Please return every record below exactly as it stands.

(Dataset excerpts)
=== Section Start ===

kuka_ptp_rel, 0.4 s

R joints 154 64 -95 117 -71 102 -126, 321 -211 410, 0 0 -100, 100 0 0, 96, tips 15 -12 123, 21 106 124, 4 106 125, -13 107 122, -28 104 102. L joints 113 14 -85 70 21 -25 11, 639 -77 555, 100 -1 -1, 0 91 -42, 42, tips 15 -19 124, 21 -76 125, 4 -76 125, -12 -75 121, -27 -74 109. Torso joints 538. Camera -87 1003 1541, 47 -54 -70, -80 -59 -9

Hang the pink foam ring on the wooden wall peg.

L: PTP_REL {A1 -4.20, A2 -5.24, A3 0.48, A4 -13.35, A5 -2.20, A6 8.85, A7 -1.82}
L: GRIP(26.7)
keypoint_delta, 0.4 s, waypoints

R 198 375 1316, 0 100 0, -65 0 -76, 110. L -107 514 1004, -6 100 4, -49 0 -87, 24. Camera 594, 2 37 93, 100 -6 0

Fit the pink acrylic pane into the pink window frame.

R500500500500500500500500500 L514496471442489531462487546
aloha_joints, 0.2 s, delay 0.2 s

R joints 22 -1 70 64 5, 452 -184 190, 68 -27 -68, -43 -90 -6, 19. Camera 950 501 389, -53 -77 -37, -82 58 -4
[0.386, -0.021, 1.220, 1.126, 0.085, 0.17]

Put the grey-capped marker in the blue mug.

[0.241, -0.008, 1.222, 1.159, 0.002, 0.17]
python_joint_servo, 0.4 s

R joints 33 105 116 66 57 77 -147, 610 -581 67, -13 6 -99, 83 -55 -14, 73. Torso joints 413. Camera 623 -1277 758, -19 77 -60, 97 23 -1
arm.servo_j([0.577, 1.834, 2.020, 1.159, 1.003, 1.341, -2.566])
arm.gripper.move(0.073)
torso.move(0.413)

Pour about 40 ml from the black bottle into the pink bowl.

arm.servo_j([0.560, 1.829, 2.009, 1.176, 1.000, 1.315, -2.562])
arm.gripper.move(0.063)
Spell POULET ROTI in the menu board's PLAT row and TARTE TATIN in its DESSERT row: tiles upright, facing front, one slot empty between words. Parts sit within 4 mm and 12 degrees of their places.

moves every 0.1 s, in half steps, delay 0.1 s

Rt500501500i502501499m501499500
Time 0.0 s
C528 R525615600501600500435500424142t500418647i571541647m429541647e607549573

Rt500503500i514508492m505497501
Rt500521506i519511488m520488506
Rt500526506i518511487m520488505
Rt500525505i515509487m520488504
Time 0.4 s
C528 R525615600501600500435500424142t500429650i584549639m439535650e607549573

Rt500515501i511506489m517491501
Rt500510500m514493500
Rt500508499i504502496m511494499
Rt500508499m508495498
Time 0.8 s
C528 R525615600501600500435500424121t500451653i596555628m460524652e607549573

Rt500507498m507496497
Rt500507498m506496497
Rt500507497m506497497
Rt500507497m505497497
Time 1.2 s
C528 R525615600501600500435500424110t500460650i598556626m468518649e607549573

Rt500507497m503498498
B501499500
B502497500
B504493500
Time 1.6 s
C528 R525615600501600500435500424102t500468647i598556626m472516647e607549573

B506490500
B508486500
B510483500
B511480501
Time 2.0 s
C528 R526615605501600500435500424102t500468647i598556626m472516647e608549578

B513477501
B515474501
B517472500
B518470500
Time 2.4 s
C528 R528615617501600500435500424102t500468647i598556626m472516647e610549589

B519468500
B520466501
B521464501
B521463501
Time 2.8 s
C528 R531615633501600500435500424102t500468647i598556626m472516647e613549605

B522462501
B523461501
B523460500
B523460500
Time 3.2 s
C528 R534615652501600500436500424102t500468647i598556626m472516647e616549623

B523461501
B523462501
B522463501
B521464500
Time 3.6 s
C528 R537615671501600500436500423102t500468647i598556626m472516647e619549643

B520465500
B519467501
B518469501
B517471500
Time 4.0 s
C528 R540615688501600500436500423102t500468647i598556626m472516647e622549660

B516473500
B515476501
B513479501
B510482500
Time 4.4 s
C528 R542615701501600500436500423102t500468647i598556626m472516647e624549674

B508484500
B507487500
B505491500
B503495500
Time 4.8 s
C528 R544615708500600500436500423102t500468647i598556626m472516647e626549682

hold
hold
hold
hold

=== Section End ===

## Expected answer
kuka_ptp_rel, 0.4 s

R joints 154 64 -95 117 -71 102 -126, 321 -211 410, 0 0 -100, 100 0 0, 96, tips 15 -12 123, 21 106 124, 4 106 125, -13 107 122, -28 104 102. L joints 113 14 -85 70 21 -25 11, 639 -77 555, 100 -1 -1, 0 91 -42, 42, tips 15 -19 124, 21 -76 125, 4 -76 125, -12 -75 121, -27 -74 109. Torso joints 538. Camera -87 1003 1541, 47 -54 -70, -80 -59 -9

Hang the pink foam ring on the wooden wall peg.

L: PTP_REL {A1 -4.20, A2 -5.24, A3 0.48, A4 -13.35, A5 -2.20, A6 8.85, A7 -1.82}
L: GRIP(26.7)
keypoint_delta, 0.4 s, waypoints

R 198 375 1316, 0 100 0, -65 0 -76, 110. L -107 514 1004, -6 100 4, -49 0 -87, 24. Camera 594, 2 37 93, 100 -6 0

Fit the pink acrylic pane into the pink window frame.

R500500500500500500500500500 L514496471442489531462487546
aloha_joints, 0.2 s, delay 0.2 s

R joints 22 -1 70 64 5, 452 -184 190, 68 -27 -68, -43 -90 -6, 19. Camera 950 501 389, -53 -77 -37, -82 58 -4
[0.386, -0.021, 1.220, 1.126, 0.085, 0.17]

Put the grey-capped marker in the blue mug.

[0.241, -0.008, 1.222, 1.159, 0.002, 0.17]
python_joint_servo, 0.4 s

R joints 33 105 116 66 57 77 -147, 610 -581 67, -13 6 -99, 83 -55 -14, 73. Torso joints 413. Camera 623 -1277 758, -19 77 -60, 97 23 -1
arm.servo_j([0.577, 1.834, 2.020, 1.159, 1.003, 1.341, -2.566])
arm.gripper.move(0.073)
torso.move(0.413)

Pour about 40 ml from the black bottle into the pink bowl.

arm.servo_j([0.560, 1.829, 2.009, 1.176, 1.000, 1.315, -2.562])
arm.gripper.move(0.063)
Spell POULET ROTI in the menu board's PLAT row and TARTE TATIN in its DESSERT row: tiles upright, facing front, one slot empty between words. Parts sit within 4 mm and 12 degrees of their places.

moves every 0.1 s, in half steps, delay 0.1 s

Rt500501500i502501499m501499500
Time 0.0 s
C528 R525615600501600500435500424142t500418647i571541647m429541647e607549573

Rt500503500i514508492m505497501
Rt500521506i519511488m520488506
Rt500526506i518511487m520488505
Rt500525505i515509487m520488504
Time 0.4 s
C528 R525615600501600500435500424142t500429650i584549639m439535650e607549573

Rt500515501i511506489m517491501
Rt500510500m514493500
Rt500508499i504502496m511494499
Rt500508499m508495498
Time 0.8 s
C528 R525615600501600500435500424121t500451653i596555628m460524652e607549573

Rt500507498m507496497
Rt500507498m506496497
Rt500507497m506497497
Rt500507497m505497497
Time 1.2 s
C528 R525615600501600500435500424110t500460650i598556626m468518649e607549573

Rt500507497m503498498
B501499500
B502497500
B504493500
Time 1.6 s
C528 R525615600501600500435500424102t500468647i598556626m472516647e607549573

B506490500
B508486500
B510483500
B511480501
Time 2.0 s
C528 R526615605501600500435500424102t500468647i598556626m472516647e608549578

B513477501
B515474501
B517472500
B518470500
Time 2.4 s
C528 R528615617501600500435500424102t500468647i598556626m472516647e610549589

B519468500
B520466501
B521464501
B521463501
Time 2.8 s
C528 R531615633501600500435500424102t500468647i598556626m472516647e613549605

B522462501
B523461501
B523460500
B523460500
Time 3.2 s
C528 R534615652501600500436500424102t500468647i598556626m472516647e616549623

B523461501
B523462501
B522463501
B521464500
Time 3.6 s
C528 R537615671501600500436500423102t500468647i598556626m472516647e619549643

B520465500
B519467501
B518469501
B517471500
Time 4.0 s
C528 R540615688501600500436500423102t500468647i598556626m472516647e622549660

B516473500
B515476501
B513479501
B510482500
Time 4.4 s
C528 R542615701501600500436500423102t500468647i598556626m472516647e624549674

B508484500
B507487500
B505491500
B503495500
Time 4.8 s
C528 R544615708500600500436500423102t500468647i598556626m472516647e626549682

hold
hold
hold
hold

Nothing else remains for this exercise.